The motivations for some attacks may be partly or solely to get access to resources.  These resources might include:

  • financial resources – by getting access to company accounts, attackers might be able to purchase items for themselves or others or otherwise defraud the company.
  • compute resources – access to compute resources can lead to further attacks or be used for purposes such as cryptocurrency mining.
  • storage resources – attackers may wish to store illegal or compromising material on others’ systems.
  • network resources – access to network resources allows attackers to launch attacks elsewhere or to stream information with little traceability.
  • human resources – access to some systems may allow human resources to be deployed in ways unintended by the party being attacked: deploying police officers to a scene a long distance away from a planned physical attack, for instance.
  • physical resources – access to some systems may also allow physical resources to be deployed in ways unintended by the party being attacked: sending ammunition to the wrong front in a war, might, for example, lead to military force becoming weakened.

Conclusion

It may seem unimportant to consider the motivations of those attacking us, but if we can understand what it is that they are looking for, we can decide what we should defend, and sometimes what types of defence we should put in place.  As always, I welcome comments on this article: I’m sure that I’ve missed out some points, or misrepresented others, so please do get in touch and let me know your thoughts.

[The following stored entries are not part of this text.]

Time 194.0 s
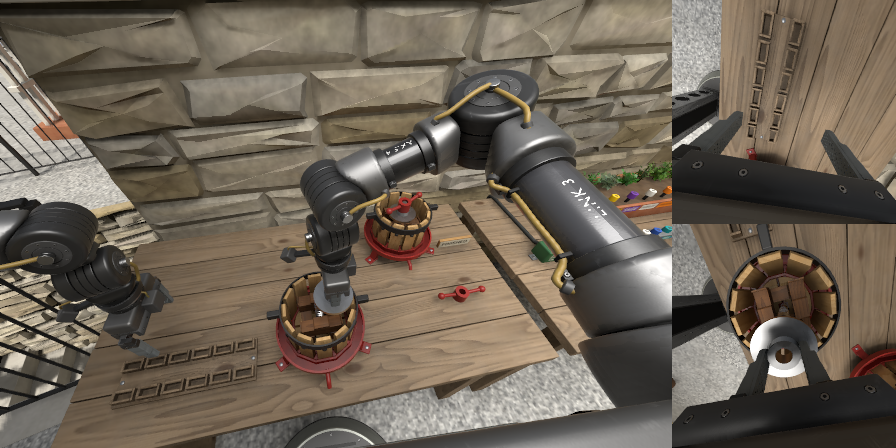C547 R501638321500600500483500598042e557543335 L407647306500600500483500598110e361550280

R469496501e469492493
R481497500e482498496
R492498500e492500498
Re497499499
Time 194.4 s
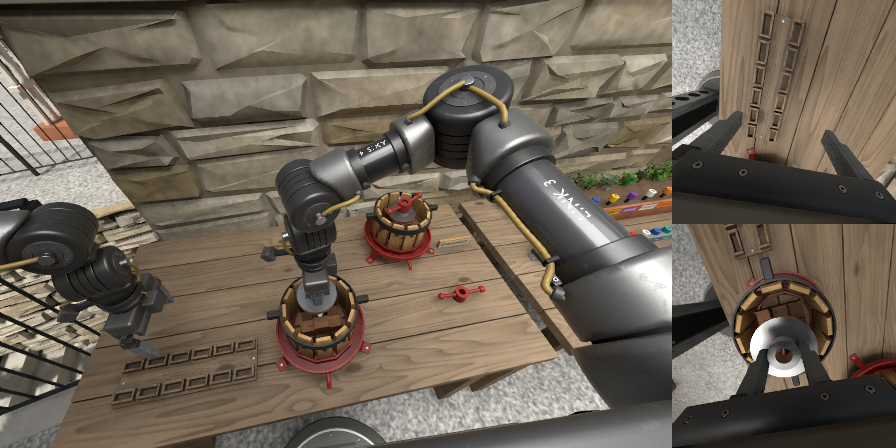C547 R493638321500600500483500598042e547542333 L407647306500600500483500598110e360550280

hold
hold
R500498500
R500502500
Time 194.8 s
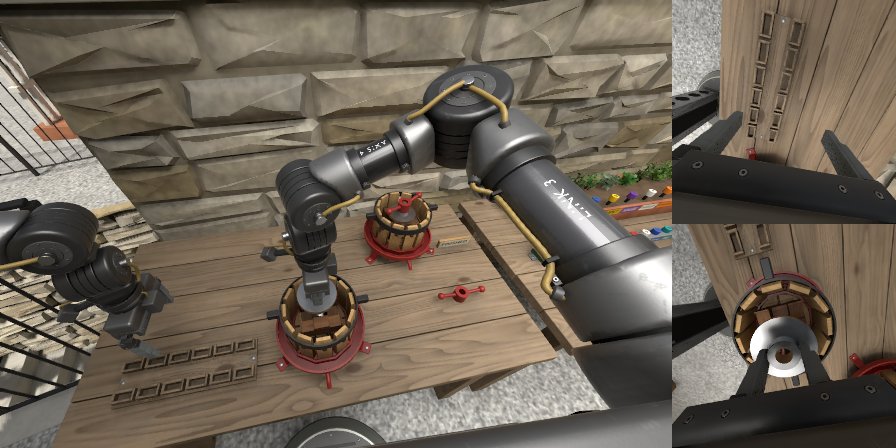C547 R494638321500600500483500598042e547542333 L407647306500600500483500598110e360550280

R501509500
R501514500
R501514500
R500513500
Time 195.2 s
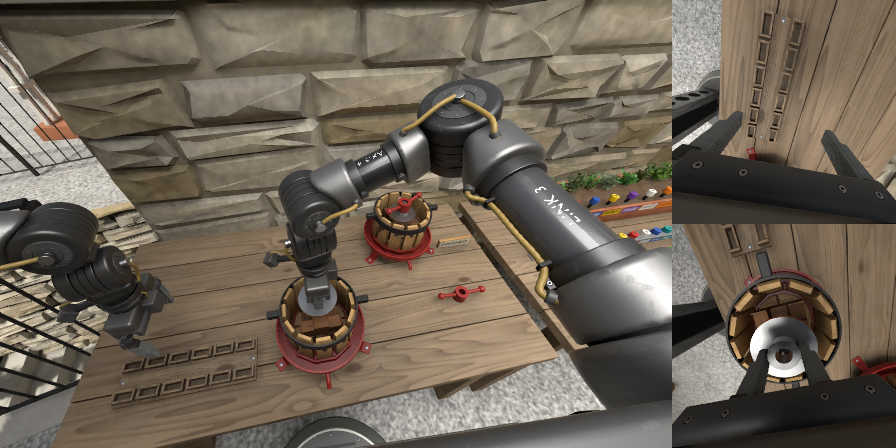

1 – I considered this a kind and polite way of saying “you stuffed too much into a single article: what were you thinking?”[2]

2 – and I don’t necessarily disagree.

3 – unless you’re just trying to scare senior management[4].

4 – which may be enjoyable, but is ultimately likely to backfire if you’re doing it without evidence and for a good reason.

5 – I made a (brief) attempt to track the origins of this phrase: I’m happy to attribute if someone can find the original.

6 – hat-tip to Reddit user poopin for spotting that I’d missed this one out.